Family claims Mexican resort served 'poisonous' drink to woman before she died

NEW YORK (KTRK) -- The family of the young woman who died after being served alcohol during a vacation has filed a civil lawsuit against the Mexico resort and the U.S. based website company that manages the resort's bookings.

The lawsuit comes a year after 20-year-old Abbey Conner was found floating face down in the Iberostar Paraiso Resort pool in Playa del Carmen.

The 24-page wrongful death lawsuit outlines the events that unfolded the afternoon Conner and her family arrived in Playa del Carmen at the upscale, all-inclusive resort for a vacation.

The lawsuit says that the Iberostar resort and its website operator, Visit Us, "knew that alcoholic beverages being served at the Hotel Iberostar Paraiso del Mar were tainted, substandard, poisonous, unfit for human consumption and/or otherwise failed to meet bare minimum standards for food and beverage safety" and failed in their "duty to protect Abbey against risks of physical harm."

Abbey's parents, Ginny and John McGowan, said they became alarmed when their daughter and 23-year-old son, Austin, didn't show up for dinner.

"Probably the most excited person was Abbey," Ginny said. "We just sat on chairs at the side of the pool, and we're like, 'we're going to go up and get ready for dinner. You guys need to meet us in the lobby at 7:30.'"

Austin and Abbey stayed by the pool.

"We swam around for a little bit and decided let's celebrate with a drink," Austin said. "So we go up to the bar, and another group that was already there start talking...we didn't know them. The bartender pours out a line of shots, and I take one, and everyone else does. And the last thing I remember was like we are right now, sitting here talking, and lights went out. And I woke up in the ambulance."
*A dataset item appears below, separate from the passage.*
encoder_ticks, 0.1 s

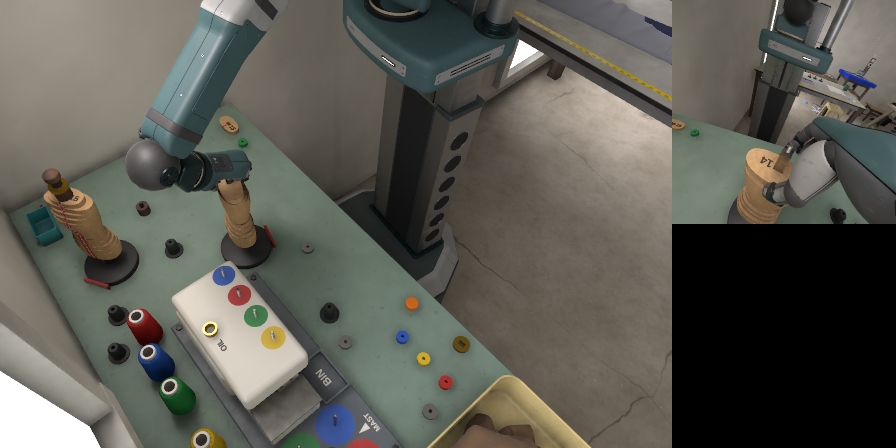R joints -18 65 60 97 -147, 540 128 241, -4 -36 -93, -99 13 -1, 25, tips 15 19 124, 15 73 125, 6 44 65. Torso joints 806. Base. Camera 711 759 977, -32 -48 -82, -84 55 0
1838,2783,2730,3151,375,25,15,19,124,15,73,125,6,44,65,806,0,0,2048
The family says a guest found Abbey and Austin floating face down in the waist-deep pool, and soon, they were on the way to the hospital. But Ginny and John had no idea.

"It was getting close to 8, and I'm starting to get worried," Ginny said. "I said, 'I just, I need to call their room because I can't contact them any other way to find out where they are.' "And she said 'Is your husband here with you?' And I'm like, 'Well, yeah, he's sitting right over there.' And then she went and got the general manager and quickly brought me to John, explained that there had been an accident."

Abbey was brain dead, while Austin had a concussion and a golf ball-sized lump on his head. Abbey was flown to a Florida hospital, where she later died.

"She was on the right path, a good path for her," Ginny said. "And she was happy."

Authorities said their blood alcohol level was .25, three times the legal limit in their home state of Wisconsin. Austin says he can't remember how many shots he had.

"I've thought about it, and I mean, it is a possibility (we drank too much)," he said. "But how, if we're in a group of people, do two people at the same exact time just pass out in the pool and no one sees it?"

The family is questioning if tainted alcohol -- a toxic mix of cheap ingredients -- could be partially to blame. Other families have since come forward, recalling how they suddenly blacked out after a few drinks during visits to resorts in Mexico.

Mexican officials say they've seized 1.4 million gallons of tainted alcohol from Mexican businesses -- including resorts, clubs, bars, warehouses, and manufacturers -- in the past seven years.

The Iberostar resort denies serving tainted alcohol, telling the Milwaukee Journal Sentinel that "we only purchase sealed bottles that satisfy all standards required by the designated regulatory authorities...We are deeply saddened by this incident and reiterate our deepest sympathies and condolences to the family."